Radiation therapy is the most common treatment for prostate cancer regardless of cancer stage, prostate-specific antigen (PSA) level, and prognosis and risk rating, according to a study published online by JAMA Oncology (2015; doi:10.1001/jamaoncol.2014.192).
Prostate cancer remains the most commonly diagnosed solid organ tumor among US men with an estimated 233,000 new cases and 29,480 deaths in 2014. Earlier diagnosis and treatment advances have meant increased use of aggressive local treatments, particularly radical prostatectomy and radiation therapy, which can result in adverse effects.

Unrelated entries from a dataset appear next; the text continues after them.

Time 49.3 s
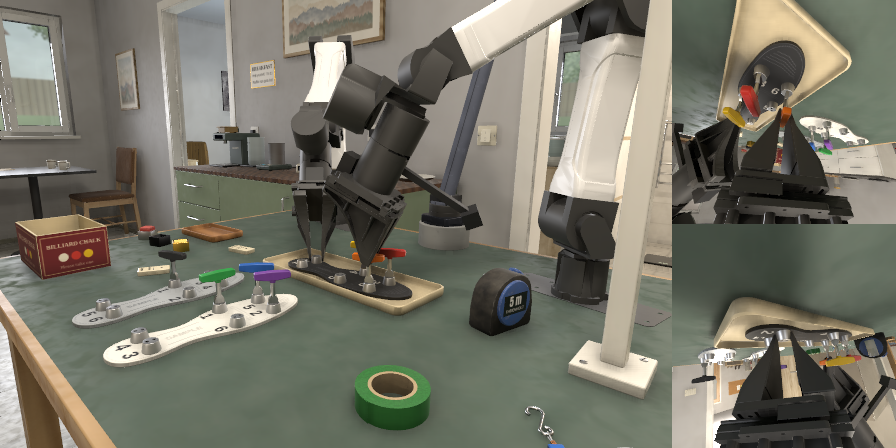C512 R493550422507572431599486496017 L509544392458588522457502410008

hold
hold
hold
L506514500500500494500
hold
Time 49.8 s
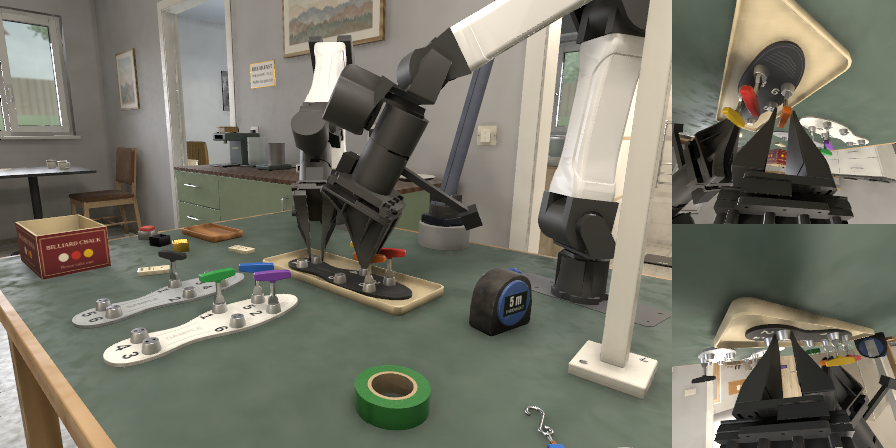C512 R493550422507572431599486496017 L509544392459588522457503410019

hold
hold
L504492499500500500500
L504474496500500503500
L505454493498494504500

Patients must often consider the recommendations of physicians, the aggressiveness of their cancer, whether active surveillance is preferred over treatment, and health care costs, according to the study background.
Jim C. Hu, MD, MPH, formerly of the David Geffen School of Medicine at UCLA, Los Angeles, California, and now of the Weill Cornell Medical College, New York, New York, and coauthors examined predictors for treatment and use of watchful waiting or active surveillance—described as monitoring the disease with the expectation to begin treatment if the cancer progresses—for indolent (less aggressive) prostate cancer. The research, conducted at UCLA, analyzed Surveillance, Epidemiology and End Results (SEER)-Medicare linked data for a total of 37,621 men with a prostate cancer diagnosis from 2004 to 2007.
The authors found radiation therapy (57.9%) was the most common treatment followed by radical prostatectomy (19.1%) and other treatments including watchful waiting or active surveillance (WW-AS; 9.6%). Patient demographics and tumor characteristics account for 40% of patients undergoing prostatectomy, 12% choosing WW-AS, and 3% undergoing radiotherapy, according to the results.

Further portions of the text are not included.